In a string of business failures auditors have been criticised for failing to spot what is later seen as an 'inevitable' collapse. Accountancy firms stand accused of being more concerned with maintaining an on-going client relationship with the audit client and thus the ability to sell more lucrative consultancy services, than in calling the client to account. While this may well be more a perception than a reality, where consultancy services offered by the Big Four make up approximately 70% of their fee income it remains imperative for them to find a way of preserving both audit and consultancy service revenue, and avoid legislation that may see their businesses broken up.
It is potentially for this reason we have seen Deloitte and KPMG responding to the review by the Competition and Markets authority by voluntarily offering to ban the sale of additional service lines to their FTSE 350 audit clients. This will result in work worth millions being open to the market, providing a competitive boost which would seem good news to clients. However two consequences may arise, firstly the non-audit work may simply move to another big 4 rival, with the audit firm being compensated by receiving non-audit work from a rival. Secondly we might see the firms break up at a time of their choosing, spinning out the various consultancy elements to separate standalone ownership structures. Those with a long memory will recall that accountancy firms have done this before (e.g. Authur Anderson splitting from Anderson Consultancy later rebranded Accenture). Will we see the partners of the Big Four cashing in and seeing the sale of its non-audit businesses? Or thinking the unthinkable, spinning out its audit practice?

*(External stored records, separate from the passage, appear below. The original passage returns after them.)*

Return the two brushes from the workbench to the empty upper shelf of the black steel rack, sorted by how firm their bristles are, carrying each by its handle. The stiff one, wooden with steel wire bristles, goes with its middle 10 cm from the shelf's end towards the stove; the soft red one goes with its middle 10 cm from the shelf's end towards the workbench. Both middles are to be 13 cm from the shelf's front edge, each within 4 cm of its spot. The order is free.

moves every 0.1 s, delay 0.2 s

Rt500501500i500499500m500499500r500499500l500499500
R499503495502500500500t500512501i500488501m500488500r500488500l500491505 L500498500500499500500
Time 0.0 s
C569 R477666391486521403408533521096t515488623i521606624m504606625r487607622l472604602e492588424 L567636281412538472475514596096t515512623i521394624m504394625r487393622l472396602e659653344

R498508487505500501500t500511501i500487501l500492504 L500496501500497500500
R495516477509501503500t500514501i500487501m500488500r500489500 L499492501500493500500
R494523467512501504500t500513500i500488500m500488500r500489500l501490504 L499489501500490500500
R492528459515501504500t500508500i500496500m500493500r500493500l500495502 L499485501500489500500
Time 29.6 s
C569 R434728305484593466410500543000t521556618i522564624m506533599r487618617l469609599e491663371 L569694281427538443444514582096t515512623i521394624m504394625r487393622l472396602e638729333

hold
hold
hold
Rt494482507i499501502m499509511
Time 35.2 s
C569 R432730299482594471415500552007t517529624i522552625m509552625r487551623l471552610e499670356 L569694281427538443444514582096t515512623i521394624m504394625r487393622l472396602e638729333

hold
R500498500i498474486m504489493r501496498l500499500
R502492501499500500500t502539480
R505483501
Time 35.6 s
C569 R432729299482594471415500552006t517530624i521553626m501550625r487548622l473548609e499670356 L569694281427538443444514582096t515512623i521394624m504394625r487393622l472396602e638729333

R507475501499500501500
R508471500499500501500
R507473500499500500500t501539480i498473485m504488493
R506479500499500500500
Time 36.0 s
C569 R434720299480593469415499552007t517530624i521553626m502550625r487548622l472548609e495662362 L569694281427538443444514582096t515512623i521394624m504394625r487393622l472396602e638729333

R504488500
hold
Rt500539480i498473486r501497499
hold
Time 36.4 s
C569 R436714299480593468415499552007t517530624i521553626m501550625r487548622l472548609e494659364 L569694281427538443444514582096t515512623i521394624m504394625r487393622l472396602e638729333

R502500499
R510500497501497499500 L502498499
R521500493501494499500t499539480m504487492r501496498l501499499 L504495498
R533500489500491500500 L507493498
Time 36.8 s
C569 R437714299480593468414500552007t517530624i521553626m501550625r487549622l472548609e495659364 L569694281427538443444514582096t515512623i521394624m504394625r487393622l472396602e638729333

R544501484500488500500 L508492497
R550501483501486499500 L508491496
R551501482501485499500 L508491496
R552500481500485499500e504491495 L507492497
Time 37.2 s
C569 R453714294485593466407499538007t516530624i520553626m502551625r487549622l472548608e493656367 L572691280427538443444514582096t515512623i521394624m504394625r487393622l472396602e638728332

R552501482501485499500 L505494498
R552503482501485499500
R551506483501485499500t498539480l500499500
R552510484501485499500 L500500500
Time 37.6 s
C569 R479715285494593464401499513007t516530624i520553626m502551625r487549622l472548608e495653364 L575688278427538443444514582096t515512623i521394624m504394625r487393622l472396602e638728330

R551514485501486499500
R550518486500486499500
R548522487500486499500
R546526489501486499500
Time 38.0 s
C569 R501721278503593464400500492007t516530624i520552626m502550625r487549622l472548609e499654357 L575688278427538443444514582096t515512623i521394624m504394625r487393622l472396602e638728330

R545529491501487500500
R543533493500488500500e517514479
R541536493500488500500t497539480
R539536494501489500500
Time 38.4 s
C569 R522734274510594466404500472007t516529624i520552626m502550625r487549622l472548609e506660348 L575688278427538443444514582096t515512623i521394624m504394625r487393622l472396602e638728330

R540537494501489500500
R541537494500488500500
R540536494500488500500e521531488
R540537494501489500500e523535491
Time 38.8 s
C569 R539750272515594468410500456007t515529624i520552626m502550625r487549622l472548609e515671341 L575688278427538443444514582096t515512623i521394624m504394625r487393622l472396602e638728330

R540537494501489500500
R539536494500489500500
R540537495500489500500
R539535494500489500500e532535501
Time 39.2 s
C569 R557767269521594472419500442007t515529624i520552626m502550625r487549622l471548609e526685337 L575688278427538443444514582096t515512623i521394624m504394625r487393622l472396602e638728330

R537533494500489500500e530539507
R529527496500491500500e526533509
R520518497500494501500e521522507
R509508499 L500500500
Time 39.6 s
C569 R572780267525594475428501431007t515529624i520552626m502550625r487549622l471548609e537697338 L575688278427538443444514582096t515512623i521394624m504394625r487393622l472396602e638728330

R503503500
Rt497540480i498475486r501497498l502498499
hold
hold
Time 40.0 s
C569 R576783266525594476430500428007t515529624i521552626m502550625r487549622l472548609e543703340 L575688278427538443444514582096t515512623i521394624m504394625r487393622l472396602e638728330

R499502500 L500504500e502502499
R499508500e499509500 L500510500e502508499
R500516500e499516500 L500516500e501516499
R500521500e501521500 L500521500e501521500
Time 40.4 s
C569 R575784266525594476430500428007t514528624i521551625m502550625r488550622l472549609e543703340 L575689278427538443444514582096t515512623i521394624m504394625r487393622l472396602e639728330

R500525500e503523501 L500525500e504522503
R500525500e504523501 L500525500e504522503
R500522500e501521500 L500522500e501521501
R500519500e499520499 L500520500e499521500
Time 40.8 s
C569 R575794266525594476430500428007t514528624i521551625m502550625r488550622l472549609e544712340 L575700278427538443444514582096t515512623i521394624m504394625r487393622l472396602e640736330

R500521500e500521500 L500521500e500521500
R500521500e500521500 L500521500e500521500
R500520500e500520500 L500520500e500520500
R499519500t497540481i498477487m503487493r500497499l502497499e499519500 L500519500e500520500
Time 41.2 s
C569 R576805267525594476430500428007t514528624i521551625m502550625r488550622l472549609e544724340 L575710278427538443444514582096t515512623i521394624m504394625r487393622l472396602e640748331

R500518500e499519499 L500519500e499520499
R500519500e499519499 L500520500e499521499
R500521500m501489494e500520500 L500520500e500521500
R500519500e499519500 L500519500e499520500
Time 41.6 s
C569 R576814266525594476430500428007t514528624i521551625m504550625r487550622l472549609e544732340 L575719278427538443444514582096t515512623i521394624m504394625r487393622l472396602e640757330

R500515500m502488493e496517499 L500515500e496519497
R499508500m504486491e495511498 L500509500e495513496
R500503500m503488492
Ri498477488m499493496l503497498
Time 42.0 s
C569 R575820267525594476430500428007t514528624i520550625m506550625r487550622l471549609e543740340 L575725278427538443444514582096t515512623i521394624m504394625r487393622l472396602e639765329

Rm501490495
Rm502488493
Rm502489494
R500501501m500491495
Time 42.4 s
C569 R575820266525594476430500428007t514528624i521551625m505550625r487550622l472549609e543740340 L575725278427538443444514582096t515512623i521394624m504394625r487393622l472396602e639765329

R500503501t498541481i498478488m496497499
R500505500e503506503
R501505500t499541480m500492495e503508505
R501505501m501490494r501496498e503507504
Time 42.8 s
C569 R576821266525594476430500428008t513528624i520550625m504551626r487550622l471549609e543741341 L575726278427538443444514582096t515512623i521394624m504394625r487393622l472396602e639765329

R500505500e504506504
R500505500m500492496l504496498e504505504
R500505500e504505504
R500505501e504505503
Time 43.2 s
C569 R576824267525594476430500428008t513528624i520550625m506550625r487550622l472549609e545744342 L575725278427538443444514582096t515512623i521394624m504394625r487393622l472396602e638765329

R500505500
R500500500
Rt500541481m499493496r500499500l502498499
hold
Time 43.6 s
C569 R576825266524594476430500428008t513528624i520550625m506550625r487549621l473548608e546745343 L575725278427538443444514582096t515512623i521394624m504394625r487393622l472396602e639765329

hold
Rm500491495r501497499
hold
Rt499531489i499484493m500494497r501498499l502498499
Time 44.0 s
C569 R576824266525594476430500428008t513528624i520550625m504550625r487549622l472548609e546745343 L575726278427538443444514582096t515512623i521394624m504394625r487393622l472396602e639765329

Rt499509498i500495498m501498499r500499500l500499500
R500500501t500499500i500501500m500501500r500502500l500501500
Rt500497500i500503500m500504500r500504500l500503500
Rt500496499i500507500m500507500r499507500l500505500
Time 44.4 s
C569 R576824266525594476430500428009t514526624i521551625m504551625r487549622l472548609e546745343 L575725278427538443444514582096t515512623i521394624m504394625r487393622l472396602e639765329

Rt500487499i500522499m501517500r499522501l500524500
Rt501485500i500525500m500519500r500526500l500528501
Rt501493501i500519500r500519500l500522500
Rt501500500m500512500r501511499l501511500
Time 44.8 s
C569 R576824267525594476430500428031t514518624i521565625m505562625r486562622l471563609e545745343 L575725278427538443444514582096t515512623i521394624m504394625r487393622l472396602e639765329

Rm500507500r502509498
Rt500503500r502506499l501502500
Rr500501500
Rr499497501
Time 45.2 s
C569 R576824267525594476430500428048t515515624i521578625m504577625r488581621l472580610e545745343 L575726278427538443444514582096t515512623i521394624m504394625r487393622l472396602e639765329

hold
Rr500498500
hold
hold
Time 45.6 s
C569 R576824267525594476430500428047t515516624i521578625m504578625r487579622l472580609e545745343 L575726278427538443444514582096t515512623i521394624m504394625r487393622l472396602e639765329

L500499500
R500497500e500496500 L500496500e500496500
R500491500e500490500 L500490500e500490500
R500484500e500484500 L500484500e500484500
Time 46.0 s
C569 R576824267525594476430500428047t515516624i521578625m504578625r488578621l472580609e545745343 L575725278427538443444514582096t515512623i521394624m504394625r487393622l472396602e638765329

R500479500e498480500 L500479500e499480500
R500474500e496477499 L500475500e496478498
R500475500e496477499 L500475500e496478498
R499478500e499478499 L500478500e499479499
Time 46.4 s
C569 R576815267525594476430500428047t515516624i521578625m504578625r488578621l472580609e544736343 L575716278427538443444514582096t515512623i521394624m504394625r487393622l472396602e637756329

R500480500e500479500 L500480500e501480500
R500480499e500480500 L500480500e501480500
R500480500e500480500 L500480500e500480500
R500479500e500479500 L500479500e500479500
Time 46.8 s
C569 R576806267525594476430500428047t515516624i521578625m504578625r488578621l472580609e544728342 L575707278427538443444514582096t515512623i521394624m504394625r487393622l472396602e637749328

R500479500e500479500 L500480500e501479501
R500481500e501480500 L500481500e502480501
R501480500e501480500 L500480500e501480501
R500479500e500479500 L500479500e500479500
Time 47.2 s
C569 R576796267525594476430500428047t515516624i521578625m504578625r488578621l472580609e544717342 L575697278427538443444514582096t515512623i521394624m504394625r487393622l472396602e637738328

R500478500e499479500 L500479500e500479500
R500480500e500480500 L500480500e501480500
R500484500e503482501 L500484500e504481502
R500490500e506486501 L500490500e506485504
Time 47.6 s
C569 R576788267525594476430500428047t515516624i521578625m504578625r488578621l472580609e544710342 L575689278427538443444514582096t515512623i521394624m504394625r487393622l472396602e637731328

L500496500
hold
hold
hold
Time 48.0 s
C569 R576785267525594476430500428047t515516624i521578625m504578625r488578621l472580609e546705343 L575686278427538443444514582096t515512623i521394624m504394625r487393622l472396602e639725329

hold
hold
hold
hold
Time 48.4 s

One area that is always ripe for spin out is corporate restructuring and insolvency. It is always the case that an audit client cannot be referred to the same firm's insolvency practitioners where a formal insolvency process is being made, as a result the insolvency work already needs to go to another firm. Many smaller accountancy practices have gone down the route of separating its insolvency arm from the main business and there have been rumours circulating in the press that KPMG rebuffed approaches by both PE funds and specialist rivals to see if they would be prepared to sell. While firms such as KPMG can still retain lucrative non-insolvency restructuring, including debt and equity raising services, some can see that the commercial imperative to sell is perhaps not great. If however the Big 4 come under further pressure to deal with the issue of conflict and lose non-audit work from larger clients perhaps a voluntary break up of its business will be more attractive.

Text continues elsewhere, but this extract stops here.